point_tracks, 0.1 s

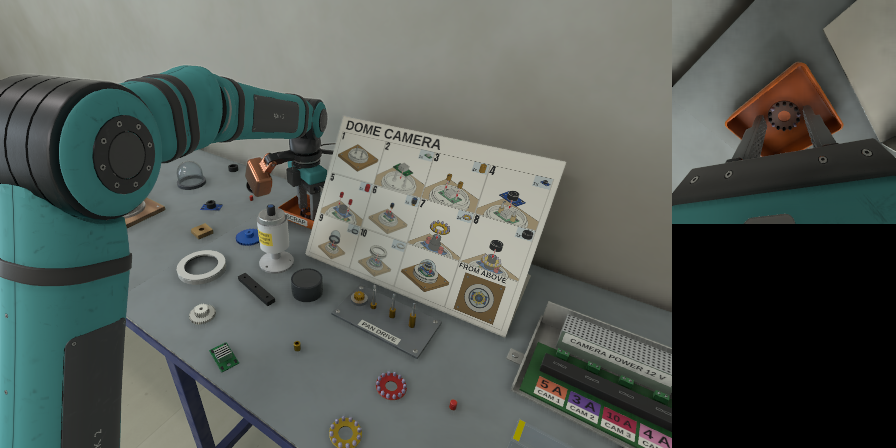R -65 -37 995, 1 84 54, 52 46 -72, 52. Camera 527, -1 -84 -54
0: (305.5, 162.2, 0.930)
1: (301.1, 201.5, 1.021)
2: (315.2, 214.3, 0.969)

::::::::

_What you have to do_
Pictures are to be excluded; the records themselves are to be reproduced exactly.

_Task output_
point_tracks, 0.1 s

R -65 -37 995, 1 84 54, 52 46 -72, 52. Camera 527, -1 -84 -54
0: (305.5, 162.2, 0.930)
1: (301.1, 201.5, 1.021)
2: (315.2, 214.3, 0.969)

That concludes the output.